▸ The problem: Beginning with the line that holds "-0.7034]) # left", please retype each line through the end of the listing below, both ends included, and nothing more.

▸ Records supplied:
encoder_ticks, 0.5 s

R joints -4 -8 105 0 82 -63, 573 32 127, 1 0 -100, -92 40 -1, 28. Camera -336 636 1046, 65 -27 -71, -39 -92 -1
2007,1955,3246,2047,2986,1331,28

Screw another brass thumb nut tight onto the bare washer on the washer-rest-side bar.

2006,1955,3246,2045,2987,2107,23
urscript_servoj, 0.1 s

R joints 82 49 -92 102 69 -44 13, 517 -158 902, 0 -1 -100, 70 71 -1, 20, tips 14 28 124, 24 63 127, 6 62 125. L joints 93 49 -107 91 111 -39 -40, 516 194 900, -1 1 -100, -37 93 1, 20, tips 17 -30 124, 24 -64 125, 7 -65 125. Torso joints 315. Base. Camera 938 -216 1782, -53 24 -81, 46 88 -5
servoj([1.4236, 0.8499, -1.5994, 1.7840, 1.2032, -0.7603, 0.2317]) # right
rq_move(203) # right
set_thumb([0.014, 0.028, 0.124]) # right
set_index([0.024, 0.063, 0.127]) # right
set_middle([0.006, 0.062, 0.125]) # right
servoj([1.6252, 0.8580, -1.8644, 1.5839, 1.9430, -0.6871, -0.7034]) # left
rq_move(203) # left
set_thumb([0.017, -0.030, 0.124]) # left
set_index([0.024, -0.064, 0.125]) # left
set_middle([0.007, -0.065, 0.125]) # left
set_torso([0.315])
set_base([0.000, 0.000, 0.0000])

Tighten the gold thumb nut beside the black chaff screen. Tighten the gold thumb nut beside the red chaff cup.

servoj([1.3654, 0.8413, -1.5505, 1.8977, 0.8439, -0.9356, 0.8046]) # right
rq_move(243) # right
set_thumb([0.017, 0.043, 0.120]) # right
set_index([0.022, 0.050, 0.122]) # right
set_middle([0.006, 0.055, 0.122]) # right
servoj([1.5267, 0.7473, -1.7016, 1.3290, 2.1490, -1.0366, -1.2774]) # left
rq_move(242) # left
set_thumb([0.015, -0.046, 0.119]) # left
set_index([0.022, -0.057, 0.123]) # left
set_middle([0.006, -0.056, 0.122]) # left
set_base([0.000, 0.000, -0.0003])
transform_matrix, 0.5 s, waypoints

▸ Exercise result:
servoj([1.6252, 0.8580, -1.8644, 1.5839, 1.9430, -0.6871, -0.7034]) # left
rq_move(203) # left
set_thumb([0.017, -0.030, 0.124]) # left
set_index([0.024, -0.064, 0.125]) # left
set_middle([0.007, -0.065, 0.125]) # left
set_torso([0.315])
set_base([0.000, 0.000, 0.0000])

Tighten the gold thumb nut beside the black chaff screen. Tighten the gold thumb nut beside the red chaff cup.

servoj([1.3654, 0.8413, -1.5505, 1.8977, 0.8439, -0.9356, 0.8046]) # right
rq_move(243) # right
set_thumb([0.017, 0.043, 0.120]) # right
set_index([0.022, 0.050, 0.122]) # right
set_middle([0.006, 0.055, 0.122]) # right
servoj([1.5267, 0.7473, -1.7016, 1.3290, 2.1490, -1.0366, -1.2774]) # left
rq_move(242) # left
set_thumb([0.015, -0.046, 0.119]) # left
set_index([0.022, -0.057, 0.123]) # left
set_middle([0.006, -0.056, 0.122]) # left
set_base([0.000, 0.000, -0.0003])
transform_matrix, 0.5 s, waypoints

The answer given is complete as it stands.